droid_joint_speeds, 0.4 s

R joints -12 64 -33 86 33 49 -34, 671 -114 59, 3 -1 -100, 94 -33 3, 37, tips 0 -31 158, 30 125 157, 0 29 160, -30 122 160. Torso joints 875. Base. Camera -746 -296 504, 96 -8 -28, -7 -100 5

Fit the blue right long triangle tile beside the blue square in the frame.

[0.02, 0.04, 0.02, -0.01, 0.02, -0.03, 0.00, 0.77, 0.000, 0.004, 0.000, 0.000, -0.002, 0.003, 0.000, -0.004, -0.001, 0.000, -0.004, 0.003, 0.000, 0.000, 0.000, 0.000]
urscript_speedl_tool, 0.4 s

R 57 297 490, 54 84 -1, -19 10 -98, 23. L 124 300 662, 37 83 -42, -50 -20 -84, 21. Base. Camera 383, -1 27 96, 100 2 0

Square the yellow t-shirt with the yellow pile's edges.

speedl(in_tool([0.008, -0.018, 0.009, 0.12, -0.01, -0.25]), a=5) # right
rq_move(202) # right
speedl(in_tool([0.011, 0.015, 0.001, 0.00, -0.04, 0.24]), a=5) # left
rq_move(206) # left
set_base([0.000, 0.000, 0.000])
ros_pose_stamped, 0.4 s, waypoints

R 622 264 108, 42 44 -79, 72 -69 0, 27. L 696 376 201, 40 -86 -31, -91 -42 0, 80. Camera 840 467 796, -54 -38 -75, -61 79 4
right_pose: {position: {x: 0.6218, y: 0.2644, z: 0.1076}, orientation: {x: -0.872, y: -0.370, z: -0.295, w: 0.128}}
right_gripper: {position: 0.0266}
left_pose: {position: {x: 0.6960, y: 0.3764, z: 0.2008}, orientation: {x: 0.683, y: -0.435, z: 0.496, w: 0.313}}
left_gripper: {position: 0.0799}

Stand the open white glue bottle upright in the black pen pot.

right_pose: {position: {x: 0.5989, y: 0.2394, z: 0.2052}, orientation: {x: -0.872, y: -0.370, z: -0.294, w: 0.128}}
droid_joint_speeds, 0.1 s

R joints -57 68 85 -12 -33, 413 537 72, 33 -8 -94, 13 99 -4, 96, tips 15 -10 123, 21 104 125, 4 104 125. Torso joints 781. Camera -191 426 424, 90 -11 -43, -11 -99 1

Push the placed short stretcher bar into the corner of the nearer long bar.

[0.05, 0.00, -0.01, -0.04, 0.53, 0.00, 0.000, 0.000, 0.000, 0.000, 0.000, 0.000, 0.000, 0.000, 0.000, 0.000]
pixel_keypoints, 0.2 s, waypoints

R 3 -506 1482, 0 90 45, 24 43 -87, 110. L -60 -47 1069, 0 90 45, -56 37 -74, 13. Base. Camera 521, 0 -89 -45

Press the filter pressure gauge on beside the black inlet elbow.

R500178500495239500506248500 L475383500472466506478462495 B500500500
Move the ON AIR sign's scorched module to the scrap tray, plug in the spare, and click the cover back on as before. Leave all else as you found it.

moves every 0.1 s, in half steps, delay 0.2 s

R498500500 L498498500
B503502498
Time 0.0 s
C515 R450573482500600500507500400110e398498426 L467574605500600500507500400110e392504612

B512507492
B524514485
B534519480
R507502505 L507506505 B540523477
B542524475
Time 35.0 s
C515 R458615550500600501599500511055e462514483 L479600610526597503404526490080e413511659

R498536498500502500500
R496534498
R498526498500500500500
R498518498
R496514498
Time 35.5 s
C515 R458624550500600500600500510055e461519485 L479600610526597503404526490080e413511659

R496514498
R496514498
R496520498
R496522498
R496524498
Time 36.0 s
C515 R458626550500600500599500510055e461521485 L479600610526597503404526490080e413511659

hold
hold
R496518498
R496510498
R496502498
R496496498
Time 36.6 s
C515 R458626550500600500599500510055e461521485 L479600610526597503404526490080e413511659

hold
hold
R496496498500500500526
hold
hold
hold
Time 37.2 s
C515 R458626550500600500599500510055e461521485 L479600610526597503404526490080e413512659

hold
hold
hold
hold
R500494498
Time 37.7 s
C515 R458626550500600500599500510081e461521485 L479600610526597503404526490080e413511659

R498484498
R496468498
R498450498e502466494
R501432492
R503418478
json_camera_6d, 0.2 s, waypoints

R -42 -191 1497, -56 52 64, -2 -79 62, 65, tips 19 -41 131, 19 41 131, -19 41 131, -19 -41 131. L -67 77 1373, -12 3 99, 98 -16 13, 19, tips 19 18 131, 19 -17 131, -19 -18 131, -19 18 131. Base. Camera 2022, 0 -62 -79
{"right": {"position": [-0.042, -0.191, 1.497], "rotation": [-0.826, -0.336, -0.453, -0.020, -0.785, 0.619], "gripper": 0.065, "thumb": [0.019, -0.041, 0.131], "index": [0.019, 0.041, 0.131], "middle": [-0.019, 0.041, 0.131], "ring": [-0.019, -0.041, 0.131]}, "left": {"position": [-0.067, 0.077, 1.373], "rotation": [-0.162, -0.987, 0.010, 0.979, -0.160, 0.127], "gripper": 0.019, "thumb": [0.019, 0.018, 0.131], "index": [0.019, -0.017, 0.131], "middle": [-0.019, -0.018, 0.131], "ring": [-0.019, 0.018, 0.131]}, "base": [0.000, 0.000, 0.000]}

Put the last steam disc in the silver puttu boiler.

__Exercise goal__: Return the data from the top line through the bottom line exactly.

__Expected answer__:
droid_joint_speeds, 0.4 s

R joints -12 64 -33 86 33 49 -34, 671 -114 59, 3 -1 -100, 94 -33 3, 37, tips 0 -31 158, 30 125 157, 0 29 160, -30 122 160. Torso joints 875. Base. Camera -746 -296 504, 96 -8 -28, -7 -100 5

Fit the blue right long triangle tile beside the blue square in the frame.

[0.02, 0.04, 0.02, -0.01, 0.02, -0.03, 0.00, 0.77, 0.000, 0.004, 0.000, 0.000, -0.002, 0.003, 0.000, -0.004, -0.001, 0.000, -0.004, 0.003, 0.000, 0.000, 0.000, 0.000]
urscript_speedl_tool, 0.4 s

R 57 297 490, 54 84 -1, -19 10 -98, 23. L 124 300 662, 37 83 -42, -50 -20 -84, 21. Base. Camera 383, -1 27 96, 100 2 0

Square the yellow t-shirt with the yellow pile's edges.

speedl(in_tool([0.008, -0.018, 0.009, 0.12, -0.01, -0.25]), a=5) # right
rq_move(202) # right
speedl(in_tool([0.011, 0.015, 0.001, 0.00, -0.04, 0.24]), a=5) # left
rq_move(206) # left
set_base([0.000, 0.000, 0.000])
ros_pose_stamped, 0.4 s, waypoints

R 622 264 108, 42 44 -79, 72 -69 0, 27. L 696 376 201, 40 -86 -31, -91 -42 0, 80. Camera 840 467 796, -54 -38 -75, -61 79 4
right_pose: {position: {x: 0.6218, y: 0.2644, z: 0.1076}, orientation: {x: -0.872, y: -0.370, z: -0.295, w: 0.128}}
right_gripper: {position: 0.0266}
left_pose: {position: {x: 0.6960, y: 0.3764, z: 0.2008}, orientation: {x: 0.683, y: -0.435, z: 0.496, w: 0.313}}
left_gripper: {position: 0.0799}

Stand the open white glue bottle upright in the black pen pot.

right_pose: {position: {x: 0.5989, y: 0.2394, z: 0.2052}, orientation: {x: -0.872, y: -0.370, z: -0.294, w: 0.128}}
droid_joint_speeds, 0.1 s

R joints -57 68 85 -12 -33, 413 537 72, 33 -8 -94, 13 99 -4, 96, tips 15 -10 123, 21 104 125, 4 104 125. Torso joints 781. Camera -191 426 424, 90 -11 -43, -11 -99 1

Push the placed short stretcher bar into the corner of the nearer long bar.

[0.05, 0.00, -0.01, -0.04, 0.53, 0.00, 0.000, 0.000, 0.000, 0.000, 0.000, 0.000, 0.000, 0.000, 0.000, 0.000]
pixel_keypoints, 0.2 s, waypoints

R 3 -506 1482, 0 90 45, 24 43 -87, 110. L -60 -47 1069, 0 90 45, -56 37 -74, 13. Base. Camera 521, 0 -89 -45

Press the filter pressure gauge on beside the black inlet elbow.

R500178500495239500506248500 L475383500472466506478462495 B500500500
Move the ON AIR sign's scorched module to the scrap tray, plug in the spare, and click the cover back on as before. Leave all else as you found it.

moves every 0.1 s, in half steps, delay 0.2 s

R498500500 L498498500
B503502498
Time 0.0 s
C515 R450573482500600500507500400110e398498426 L467574605500600500507500400110e392504612

B512507492
B524514485
B534519480
R507502505 L507506505 B540523477
B542524475
Time 35.0 s
C515 R458615550500600501599500511055e462514483 L479600610526597503404526490080e413511659

R498536498500502500500
R496534498
R498526498500500500500
R498518498
R496514498
Time 35.5 s
C515 R458624550500600500600500510055e461519485 L479600610526597503404526490080e413511659

R496514498
R496514498
R496520498
R496522498
R496524498
Time 36.0 s
C515 R458626550500600500599500510055e461521485 L479600610526597503404526490080e413511659

hold
hold
R496518498
R496510498
R496502498
R496496498
Time 36.6 s
C515 R458626550500600500599500510055e461521485 L479600610526597503404526490080e413511659

hold
hold
R496496498500500500526
hold
hold
hold
Time 37.2 s
C515 R458626550500600500599500510055e461521485 L479600610526597503404526490080e413512659

hold
hold
hold
hold
R500494498
Time 37.7 s
C515 R458626550500600500599500510081e461521485 L479600610526597503404526490080e413511659

R498484498
R496468498
R498450498e502466494
R501432492
R503418478
json_camera_6d, 0.2 s, waypoints

R -42 -191 1497, -56 52 64, -2 -79 62, 65, tips 19 -41 131, 19 41 131, -19 41 131, -19 -41 131. L -67 77 1373, -12 3 99, 98 -16 13, 19, tips 19 18 131, 19 -17 131, -19 -18 131, -19 18 131. Base. Camera 2022, 0 -62 -79
{"right": {"position": [-0.042, -0.191, 1.497], "rotation": [-0.826, -0.336, -0.453, -0.020, -0.785, 0.619], "gripper": 0.065, "thumb": [0.019, -0.041, 0.131], "index": [0.019, 0.041, 0.131], "middle": [-0.019, 0.041, 0.131], "ring": [-0.019, -0.041, 0.131]}, "left": {"position": [-0.067, 0.077, 1.373], "rotation": [-0.162, -0.987, 0.010, 0.979, -0.160, 0.127], "gripper": 0.019, "thumb": [0.019, 0.018, 0.131], "index": [0.019, -0.017, 0.131], "middle": [-0.019, -0.018, 0.131], "ring": [-0.019, 0.018, 0.131]}, "base": [0.000, 0.000, 0.000]}

Put the last steam disc in the silver puttu boiler.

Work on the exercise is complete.